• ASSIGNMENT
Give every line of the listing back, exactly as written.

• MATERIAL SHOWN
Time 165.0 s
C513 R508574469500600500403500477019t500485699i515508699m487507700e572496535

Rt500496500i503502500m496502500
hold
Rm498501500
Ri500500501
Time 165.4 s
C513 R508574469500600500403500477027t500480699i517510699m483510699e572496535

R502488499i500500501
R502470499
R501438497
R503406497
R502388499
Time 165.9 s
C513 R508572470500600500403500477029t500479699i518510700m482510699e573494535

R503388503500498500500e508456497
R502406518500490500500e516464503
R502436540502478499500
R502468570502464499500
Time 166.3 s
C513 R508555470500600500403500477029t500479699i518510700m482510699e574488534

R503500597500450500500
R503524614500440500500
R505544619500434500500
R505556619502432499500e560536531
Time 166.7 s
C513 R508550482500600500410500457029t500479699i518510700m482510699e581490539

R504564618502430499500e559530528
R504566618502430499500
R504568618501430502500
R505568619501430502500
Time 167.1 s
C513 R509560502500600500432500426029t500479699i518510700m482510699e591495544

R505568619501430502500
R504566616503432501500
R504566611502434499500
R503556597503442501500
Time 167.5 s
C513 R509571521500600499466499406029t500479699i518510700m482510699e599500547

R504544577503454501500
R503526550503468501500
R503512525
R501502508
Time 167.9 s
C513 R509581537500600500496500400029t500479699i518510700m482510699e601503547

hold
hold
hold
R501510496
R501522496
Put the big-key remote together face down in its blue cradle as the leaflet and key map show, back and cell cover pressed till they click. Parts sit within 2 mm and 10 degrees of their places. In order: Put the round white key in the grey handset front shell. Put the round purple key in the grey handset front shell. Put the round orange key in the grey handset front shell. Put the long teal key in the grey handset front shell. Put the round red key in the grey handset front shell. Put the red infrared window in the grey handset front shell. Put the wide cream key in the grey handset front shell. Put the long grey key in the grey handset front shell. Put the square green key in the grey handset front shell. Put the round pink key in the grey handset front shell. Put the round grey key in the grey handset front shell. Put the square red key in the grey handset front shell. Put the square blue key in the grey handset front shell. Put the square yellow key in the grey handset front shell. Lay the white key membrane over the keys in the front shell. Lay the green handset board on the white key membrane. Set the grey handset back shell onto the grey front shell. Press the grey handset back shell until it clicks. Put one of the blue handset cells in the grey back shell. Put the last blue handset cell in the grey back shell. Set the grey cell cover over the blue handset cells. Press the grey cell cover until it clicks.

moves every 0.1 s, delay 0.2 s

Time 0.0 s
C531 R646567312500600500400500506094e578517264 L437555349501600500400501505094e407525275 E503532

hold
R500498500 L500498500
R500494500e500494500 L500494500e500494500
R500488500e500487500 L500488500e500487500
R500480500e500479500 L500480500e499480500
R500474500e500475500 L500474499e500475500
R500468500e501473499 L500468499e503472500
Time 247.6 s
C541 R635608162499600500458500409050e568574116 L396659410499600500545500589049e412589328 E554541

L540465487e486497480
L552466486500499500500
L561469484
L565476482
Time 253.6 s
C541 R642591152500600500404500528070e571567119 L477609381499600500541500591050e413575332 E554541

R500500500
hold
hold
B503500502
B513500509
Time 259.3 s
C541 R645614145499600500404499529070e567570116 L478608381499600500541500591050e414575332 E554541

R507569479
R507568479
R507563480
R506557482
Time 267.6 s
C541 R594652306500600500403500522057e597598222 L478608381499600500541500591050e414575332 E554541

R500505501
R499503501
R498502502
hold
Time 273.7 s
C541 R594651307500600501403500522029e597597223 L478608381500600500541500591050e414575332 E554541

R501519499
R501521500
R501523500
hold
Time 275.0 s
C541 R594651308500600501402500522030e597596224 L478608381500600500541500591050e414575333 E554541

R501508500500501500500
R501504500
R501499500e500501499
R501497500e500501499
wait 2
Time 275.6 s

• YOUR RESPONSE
Time 165.0 s
C513 R508574469500600500403500477019t500485699i515508699m487507700e572496535

Rt500496500i503502500m496502500
hold
Rm498501500
Ri500500501
Time 165.4 s
C513 R508574469500600500403500477027t500480699i517510699m483510699e572496535

R502488499i500500501
R502470499
R501438497
R503406497
R502388499
Time 165.9 s
C513 R508572470500600500403500477029t500479699i518510700m482510699e573494535

R503388503500498500500e508456497
R502406518500490500500e516464503
R502436540502478499500
R502468570502464499500
Time 166.3 s
C513 R508555470500600500403500477029t500479699i518510700m482510699e574488534

R503500597500450500500
R503524614500440500500
R505544619500434500500
R505556619502432499500e560536531
Time 166.7 s
C513 R508550482500600500410500457029t500479699i518510700m482510699e581490539

R504564618502430499500e559530528
R504566618502430499500
R504568618501430502500
R505568619501430502500
Time 167.1 s
C513 R509560502500600500432500426029t500479699i518510700m482510699e591495544

R505568619501430502500
R504566616503432501500
R504566611502434499500
R503556597503442501500
Time 167.5 s
C513 R509571521500600499466499406029t500479699i518510700m482510699e599500547

R504544577503454501500
R503526550503468501500
R503512525
R501502508
Time 167.9 s
C513 R509581537500600500496500400029t500479699i518510700m482510699e601503547

hold
hold
hold
R501510496
R501522496
Put the big-key remote together face down in its blue cradle as the leaflet and key map show, back and cell cover pressed till they click. Parts sit within 2 mm and 10 degrees of their places. In order: Put the round white key in the grey handset front shell. Put the round purple key in the grey handset front shell. Put the round orange key in the grey handset front shell. Put the long teal key in the grey handset front shell. Put the round red key in the grey handset front shell. Put the red infrared window in the grey handset front shell. Put the wide cream key in the grey handset front shell. Put the long grey key in the grey handset front shell. Put the square green key in the grey handset front shell. Put the round pink key in the grey handset front shell. Put the round grey key in the grey handset front shell. Put the square red key in the grey handset front shell. Put the square blue key in the grey handset front shell. Put the square yellow key in the grey handset front shell. Lay the white key membrane over the keys in the front shell. Lay the green handset board on the white key membrane. Set the grey handset back shell onto the grey front shell. Press the grey handset back shell until it clicks. Put one of the blue handset cells in the grey back shell. Put the last blue handset cell in the grey back shell. Set the grey cell cover over the blue handset cells. Press the grey cell cover until it clicks.

moves every 0.1 s, delay 0.2 s

Time 0.0 s
C531 R646567312500600500400500506094e578517264 L437555349501600500400501505094e407525275 E503532

hold
R500498500 L500498500
R500494500e500494500 L500494500e500494500
R500488500e500487500 L500488500e500487500
R500480500e500479500 L500480500e499480500
R500474500e500475500 L500474499e500475500
R500468500e501473499 L500468499e503472500
Time 247.6 s
C541 R635608162499600500458500409050e568574116 L396659410499600500545500589049e412589328 E554541

L540465487e486497480
L552466486500499500500
L561469484
L565476482
Time 253.6 s
C541 R642591152500600500404500528070e571567119 L477609381499600500541500591050e413575332 E554541

R500500500
hold
hold
B503500502
B513500509
Time 259.3 s
C541 R645614145499600500404499529070e567570116 L478608381499600500541500591050e414575332 E554541

R507569479
R507568479
R507563480
R506557482
Time 267.6 s
C541 R594652306500600500403500522057e597598222 L478608381499600500541500591050e414575332 E554541

R500505501
R499503501
R498502502
hold
Time 273.7 s
C541 R594651307500600501403500522029e597597223 L478608381500600500541500591050e414575332 E554541

R501519499
R501521500
R501523500
hold
Time 275.0 s
C541 R594651308500600501402500522030e597596224 L478608381500600500541500591050e414575333 E554541

R501508500500501500500
R501504500
R501499500e500501499
R501497500e500501499
wait 2
Time 275.6 s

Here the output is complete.